O homem avançou de novo para cima de Lara, que encostou a espada em seu pescoço na mesma hora. Os dois ficaram parados, se encarando por alguns segundos.
— Parem com isso. Lara é uma idiota, mas ela tem razão, vocês estão fazendo um péssimo trabalho, e a vida dela tem prioridade… Por que não está usando sua armadura, falando nisso?
— Não consigo lutar com aquilo, já estaria morta se ainda estivesse usando.
— Três feridos e cinco mortos, já perdemos vinte pessoas desde a partida, devíamos voltar — disse a arqueira, Irene, com a roupa mais limpa do grupo.
— Fomos emboscados quatro vezes, não pode ser coincidência – disse Lara, tentando desesperadamente retirar a lama grudada em todo seu corpo. A calça e bota de couro estavam completamente enlameadas, o mesmo para o espartilho marrom protegendo seu abdômen. A camisa por baixo do espartilho era o artigo mais limpo, além dos braceletes de metal.
— Voltar é impossível, já passamos da metade do caminho, se voltássemos teriam ainda mais oportunidades de nos emboscar — disse Joanne, pensando em outras opções. — Jon, qual a cidade com proteção militar mais próxima?
— Segundo me lembro, Lancaster fica a 5 dias daqui. É a opção mais viável, as outras cidades à volta são muito pequenas — disse ele, tentando pensar com clareza, enquanto ainda em choque depois do ataque que sofreram.
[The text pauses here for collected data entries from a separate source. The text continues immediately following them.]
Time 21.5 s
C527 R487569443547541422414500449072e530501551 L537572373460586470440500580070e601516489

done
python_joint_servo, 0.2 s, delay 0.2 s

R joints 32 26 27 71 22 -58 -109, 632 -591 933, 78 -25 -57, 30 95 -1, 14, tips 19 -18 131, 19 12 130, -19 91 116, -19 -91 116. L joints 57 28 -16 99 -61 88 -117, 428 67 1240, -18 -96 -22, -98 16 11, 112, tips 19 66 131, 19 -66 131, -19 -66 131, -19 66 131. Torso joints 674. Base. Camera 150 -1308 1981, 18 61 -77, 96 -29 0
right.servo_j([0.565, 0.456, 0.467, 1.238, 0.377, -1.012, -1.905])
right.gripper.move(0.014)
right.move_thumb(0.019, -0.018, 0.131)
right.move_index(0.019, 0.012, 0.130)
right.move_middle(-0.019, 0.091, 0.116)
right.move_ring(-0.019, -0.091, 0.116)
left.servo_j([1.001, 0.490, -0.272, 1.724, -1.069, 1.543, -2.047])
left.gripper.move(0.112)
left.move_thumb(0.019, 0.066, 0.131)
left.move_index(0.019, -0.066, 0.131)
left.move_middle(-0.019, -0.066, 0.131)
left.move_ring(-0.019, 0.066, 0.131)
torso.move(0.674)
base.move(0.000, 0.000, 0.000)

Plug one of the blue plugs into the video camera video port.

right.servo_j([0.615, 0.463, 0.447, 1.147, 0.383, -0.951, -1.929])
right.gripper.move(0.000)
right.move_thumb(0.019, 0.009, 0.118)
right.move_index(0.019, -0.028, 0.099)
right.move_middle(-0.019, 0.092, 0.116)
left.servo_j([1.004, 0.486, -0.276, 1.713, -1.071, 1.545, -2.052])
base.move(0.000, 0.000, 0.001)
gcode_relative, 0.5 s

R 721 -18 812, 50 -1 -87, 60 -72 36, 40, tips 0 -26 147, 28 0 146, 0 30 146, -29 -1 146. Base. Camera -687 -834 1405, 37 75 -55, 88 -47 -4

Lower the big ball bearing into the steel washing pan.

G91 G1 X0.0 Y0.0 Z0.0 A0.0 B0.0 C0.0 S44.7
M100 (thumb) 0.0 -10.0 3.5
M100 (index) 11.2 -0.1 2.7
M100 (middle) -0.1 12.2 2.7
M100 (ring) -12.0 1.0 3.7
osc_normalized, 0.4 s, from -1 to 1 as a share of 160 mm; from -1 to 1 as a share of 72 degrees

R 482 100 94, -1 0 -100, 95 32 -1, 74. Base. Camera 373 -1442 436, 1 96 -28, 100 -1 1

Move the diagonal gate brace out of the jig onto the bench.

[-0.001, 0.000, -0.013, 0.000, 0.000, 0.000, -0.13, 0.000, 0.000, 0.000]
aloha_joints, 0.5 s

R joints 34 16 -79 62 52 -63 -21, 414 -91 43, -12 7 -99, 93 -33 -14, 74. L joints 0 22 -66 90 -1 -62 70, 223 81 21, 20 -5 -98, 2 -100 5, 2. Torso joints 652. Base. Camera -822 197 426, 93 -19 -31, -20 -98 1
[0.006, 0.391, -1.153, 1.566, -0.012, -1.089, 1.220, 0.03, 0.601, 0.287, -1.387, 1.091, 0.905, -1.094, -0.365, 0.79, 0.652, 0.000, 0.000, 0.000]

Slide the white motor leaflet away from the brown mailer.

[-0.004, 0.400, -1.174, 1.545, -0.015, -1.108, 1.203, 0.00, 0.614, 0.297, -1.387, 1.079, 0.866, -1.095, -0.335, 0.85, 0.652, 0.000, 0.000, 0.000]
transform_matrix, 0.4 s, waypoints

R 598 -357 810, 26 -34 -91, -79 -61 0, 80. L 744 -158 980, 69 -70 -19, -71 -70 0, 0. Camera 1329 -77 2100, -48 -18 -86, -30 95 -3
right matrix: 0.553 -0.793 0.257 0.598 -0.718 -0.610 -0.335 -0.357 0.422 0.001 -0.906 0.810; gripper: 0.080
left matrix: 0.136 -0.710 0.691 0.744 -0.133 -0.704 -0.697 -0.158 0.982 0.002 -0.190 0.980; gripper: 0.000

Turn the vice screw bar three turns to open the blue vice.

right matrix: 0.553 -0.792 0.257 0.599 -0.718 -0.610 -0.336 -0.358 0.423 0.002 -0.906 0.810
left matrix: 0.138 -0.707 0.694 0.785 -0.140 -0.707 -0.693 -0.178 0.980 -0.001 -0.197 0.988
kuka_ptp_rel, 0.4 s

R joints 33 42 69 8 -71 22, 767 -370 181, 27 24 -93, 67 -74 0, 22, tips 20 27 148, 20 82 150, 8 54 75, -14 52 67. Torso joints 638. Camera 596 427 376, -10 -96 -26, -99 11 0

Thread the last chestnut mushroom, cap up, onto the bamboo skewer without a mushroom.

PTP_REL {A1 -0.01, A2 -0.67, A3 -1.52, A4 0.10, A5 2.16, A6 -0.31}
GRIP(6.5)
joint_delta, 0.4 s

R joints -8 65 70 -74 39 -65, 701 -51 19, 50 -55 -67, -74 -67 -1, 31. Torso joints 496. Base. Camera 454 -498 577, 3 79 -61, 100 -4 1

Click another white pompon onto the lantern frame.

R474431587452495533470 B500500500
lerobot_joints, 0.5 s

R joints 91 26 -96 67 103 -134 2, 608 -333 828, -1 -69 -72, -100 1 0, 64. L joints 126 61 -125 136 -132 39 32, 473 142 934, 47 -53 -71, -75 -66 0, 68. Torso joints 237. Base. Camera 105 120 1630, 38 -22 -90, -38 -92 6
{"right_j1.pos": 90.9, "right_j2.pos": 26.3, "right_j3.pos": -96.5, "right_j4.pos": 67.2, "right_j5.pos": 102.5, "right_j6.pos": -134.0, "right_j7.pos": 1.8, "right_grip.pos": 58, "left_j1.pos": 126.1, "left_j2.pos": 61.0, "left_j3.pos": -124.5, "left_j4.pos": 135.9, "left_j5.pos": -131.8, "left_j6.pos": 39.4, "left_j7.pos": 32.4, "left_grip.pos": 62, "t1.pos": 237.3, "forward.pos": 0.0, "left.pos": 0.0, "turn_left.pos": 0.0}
— Não, melhor irmos para Arc — disse Lara.
— Ficou maluca Lara? Demoraríamos no mínimo sete dias e a cidade é grande demais para garantir proteção. Fora que o Rei é um idiota, é capaz de nos entregar em vez de ajudar — argumentou Joanne, impressionada com tamanha estupidez. — A lama entrou no seu cérebro por acaso?
— O Rei é um idiota, mas o conheço e deve favores ao meu pai. Talvez eu consiga uma escolta de verdade lá — disse, tentando organizar suas ideias, enquanto esfregava o rosto, ainda nervosa com a sujeira. — Não vamos achar ninguém de valor em Lancaster fora mais guardas meia boca como os nossos. — Ela estava apontando para o líder dos guardas que a socou, ainda próximo deles. O homem queria matá-la com os olhos.
Joanne respirou fundo, e pensou por um momento.
— Estela, enterre os mortos onde achar devido. E cuidado com a maldição, está se ativando cada vez mais rápido. Junte os sobreviventes que ainda podem andar e peçam ajuda na cidade mais próxima. Depois voltem para a Torre de Luz. O que eles querem está com Lara e eles sabem disso, não vão atacar vocês na volta. Eu, Jon, Lara, Irene e Zek, completaremos a missão.
Irene, a garota usando o arco, que salvou Lara, só acenou com a cabeça. Zek, a única do grupo usando uma armadura completa, e não parecendo nem um pouco cansada ou abalada depois daquilo tudo, também acenou. A garota raramente falava algo, e mesmo quando o fazia, geralmente era uma pergunta direcionada ao Jon, sobre coisas completamente aleatórias.
— A escolta está dispensada — disse Joanne ao homem, que ainda amaldiçoava Lara com os olhos.
— São muito poucos, eu e mais 4 que podemos ir com vocês.
— Estela, você é minha melhor amiga, mas luta mal, e os cavaleiros enviados para nos proteger não valem nada. — Joanne olhou rapidamente em volta, receosa que o líder da escolta ainda estivesse por perto, mas não era o caso. — Pelo que Lara falou, podemos negociar com o Rei de Arcadia por uma escolta, e até lá estaremos melhor sozinhos. A princesa mimada, Zek e eu, valemos pelo triplo dos soldados do templo que morreram aqui. É uma perda de tempo levar mais.
Estela pareceu claramente triste com o que ouviu, e mais ainda pela frieza de Joanne para com os mortos. Mas já conhecia a personalidade dura e sincera de sua líder faz tempo. Acenou com a cabeça e seguiu suas ordens.
Joanne e seus 4 companheiros montaram nos poucos cavalos que sobraram depois do ataque, e seguiram para Arcadia.
Lara respirou fundo, e depois fez uma expressão triste:
— Eu espero que você esteja certa quanto a isso, seja lá quem for…… — sussurrou a garota, olhando com desconfiança para o céu nublado.